Ironically, two Robinson executives say that while they tout the company's stability and longevity—Robinson was founded in 1905—in interviews and at job fairs, the message seems to be lost on many young people. "It kind of just flies by them. I don't think it's looked at too closely," says Eric Mesenburg, the company's director of recruiting.

Laura Gillund, Robinson's vice president of human resources, says she hears more discussion about workforce stability from the parents of college graduates than from the graduates themselves. The subject also comes up more frequently with job seekers in their late 20s and early 30s with a decade of experience under their belts, she adds.

Cui believes job seekers in their early 20s are less likely to be concerned about their long-term prospects with an employer than their older counterparts are. He says that many companies with relatively small supply chain operations expect newly minted hires to stay two or three years, gain experience while delivering productivity, and then move on to a larger organization. Cui says he's happy with his employer and his current position but adds he would eventually like to return to his native China and apply his skills there.

Charlie Crawford, who is enrolled in the graduate program in industrial engineering at Virginia Tech, says the craving for stability may be more a reflection of uncertain economic conditions than any altruistic urges. "It's a sign of the times," he says.

For his part, Crawford says he would prefer a stable career path, but with his own imprimatur. "Many companies tout rotational programs, but that doesn't interest me," he says. "I want to know what the company has for me now, and what the options are for me one or two years from now.
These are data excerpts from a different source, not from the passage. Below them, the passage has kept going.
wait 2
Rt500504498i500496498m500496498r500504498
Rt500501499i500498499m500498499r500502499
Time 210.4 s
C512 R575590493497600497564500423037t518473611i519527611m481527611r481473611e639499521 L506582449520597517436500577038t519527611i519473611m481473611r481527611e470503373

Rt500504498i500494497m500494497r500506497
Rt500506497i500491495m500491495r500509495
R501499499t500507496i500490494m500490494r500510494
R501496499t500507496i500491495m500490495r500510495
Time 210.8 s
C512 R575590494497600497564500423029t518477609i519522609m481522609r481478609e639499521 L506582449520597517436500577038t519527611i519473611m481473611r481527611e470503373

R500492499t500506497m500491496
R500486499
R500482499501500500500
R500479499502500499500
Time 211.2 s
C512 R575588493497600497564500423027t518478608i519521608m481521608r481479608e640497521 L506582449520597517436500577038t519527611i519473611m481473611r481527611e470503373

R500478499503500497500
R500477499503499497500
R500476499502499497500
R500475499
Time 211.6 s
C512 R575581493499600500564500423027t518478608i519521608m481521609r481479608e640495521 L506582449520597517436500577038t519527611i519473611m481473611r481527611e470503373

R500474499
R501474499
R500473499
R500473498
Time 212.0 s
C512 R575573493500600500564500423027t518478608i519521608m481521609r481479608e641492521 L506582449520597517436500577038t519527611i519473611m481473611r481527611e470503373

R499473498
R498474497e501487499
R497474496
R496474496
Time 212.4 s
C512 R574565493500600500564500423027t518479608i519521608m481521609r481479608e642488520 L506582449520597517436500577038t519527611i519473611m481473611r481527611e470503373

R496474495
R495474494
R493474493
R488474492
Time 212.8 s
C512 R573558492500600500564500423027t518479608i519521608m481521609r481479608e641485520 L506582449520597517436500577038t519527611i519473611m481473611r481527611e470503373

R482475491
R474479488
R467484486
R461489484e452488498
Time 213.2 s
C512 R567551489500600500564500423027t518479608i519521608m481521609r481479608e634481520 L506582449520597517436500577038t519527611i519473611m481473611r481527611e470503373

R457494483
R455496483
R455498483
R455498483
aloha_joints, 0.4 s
I want to know what I am going to be doing."

Crawford, who did stints at two companies during his college years and was part of a team that won a distribution center design award in 2008 from the Material Handling Industry of America (MHIA), says he will not join a company that doesn't have defined career paths for its employees. "If a company doesn't have a vision for where this person is going, then [the individual] will probably not get there," he says.

Room at the top?
In a tough job market, employers can be selective. For example, Starbucks Coffee Co., which has launched a global effort to build a high-level personnel pipeline to support its supply chain for the next 15 to 20 years, will only consider the top 10 percent of the graduating class of the schools it plans to work with, according to Shawn Simmons, Starbucks' vice president, partner resources for supply chain operations.

The ideal candidates—Starbucks plans to hire and groom eight to 12 people per year for the foreseeable future—will have exposure to Fortune 500 organizations either through prior work experience or internships, must have demonstrated leadership in previous roles, and be open to accepting international as well as domestic positions, Simmons says.

Whether it be at Starbucks or other companies its size, today's college graduates or graduates-in-waiting may have to bide their time before assuming high-ranking leadership roles. A 2009 survey by Ohio State University found that the average age range for directors and vice presidents was 45 to 49. Although that was down a bit from the 50- to 55-year range reported in prior studies, there were more over-55 executives holding senior management titles than in years past, the survey found.

For those worried about a lack of young blood to replace today's upper echelon, Crawford has some encouraging news. In addition to the students who are pursuing formal studies in logistics, he says, there will be plenty of others who are open to careers in the profession. Many of his peers have developed an interest in logistics and supply chain management not because of an affinity for the discipline itself, but for its effect on so-called vertical fields like health care and automotive.

"The supply chain is expanding into many different areas of operation," he says. "We will see people taking standard concepts and applying them in different ways. Someone who is interested in health care but not in supply chain management now finds [the supply chain] stimulating because of the impact it has on that person's chosen field."